Get Started with Deepgram
Try it yourself with free credits. New accounts can test multilingual transcription against their own audio with $200 in credits.
FAQ
What's the difference between code-switching and code-mixing in speech recognition?
Linguists sometimes separate them. Code-switching happens between sentences, while code-mixing happens within one sentence. For ASR engineering, most systems and benchmarks group both under code-switching.
Can monolingual ASR models handle code-switching with post-processing?
Post-processing can fix minor errors, but it can't recover tokens the acoustic model never detected. If the tokenizer lacks vocabulary for the switched language, those segments usually become hallucinations or deletions.
How does code-switching affect real-time voice agent latency?
Cascade LID-then-route pipelines can add latency compared with unified models. For voice agents, that delay stacks with LLM inference and TTS generation.

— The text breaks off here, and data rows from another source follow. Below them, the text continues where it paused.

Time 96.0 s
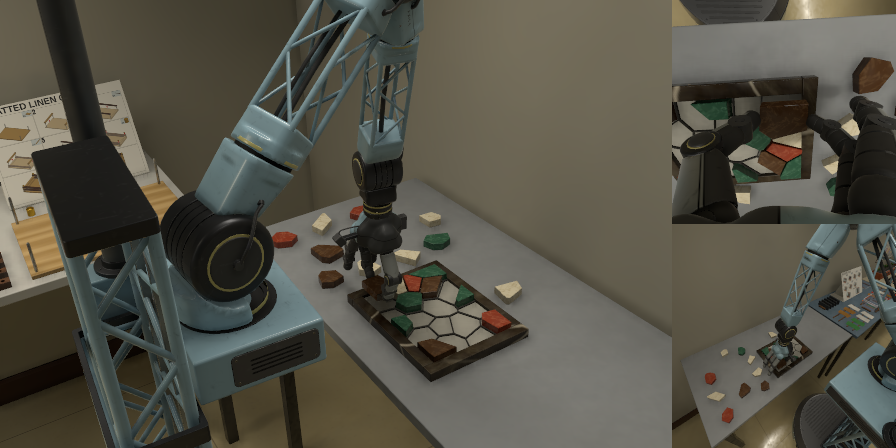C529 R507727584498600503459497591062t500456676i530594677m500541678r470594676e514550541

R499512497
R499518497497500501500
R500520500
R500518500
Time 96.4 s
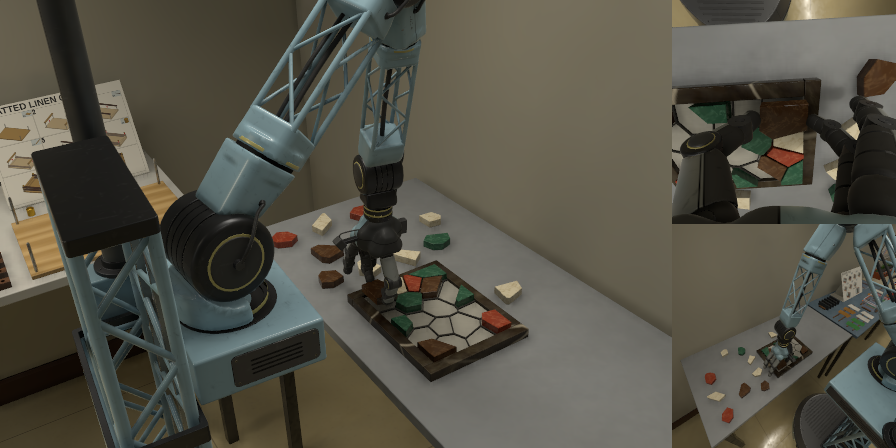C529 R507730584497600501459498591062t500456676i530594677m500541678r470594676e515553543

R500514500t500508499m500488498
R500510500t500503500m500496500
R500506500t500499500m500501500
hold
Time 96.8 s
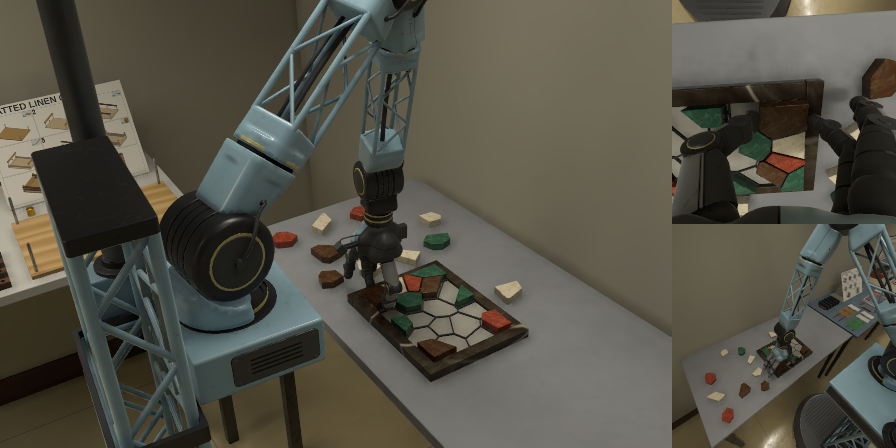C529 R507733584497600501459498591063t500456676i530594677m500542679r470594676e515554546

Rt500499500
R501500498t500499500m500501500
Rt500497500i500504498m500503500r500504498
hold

Unified models avoid the routing step entirely.
What language pairs are most commonly code-switched in production audio?
That depends on your customer base geography. Audit your real call recordings before choosing benchmarks. Academic coverage may center on Mandarin-English, while your traffic may lean Spanish-English or Hindi-English.
How do you build a test set to evaluate code-switching ASR accuracy?
Start with 200–500 production utterances that contain language switches. Use bilingual annotators to transcribe them with per-word language tags. Split the set into intra-sentential and inter-sentential subsets, then rerun it on every model update.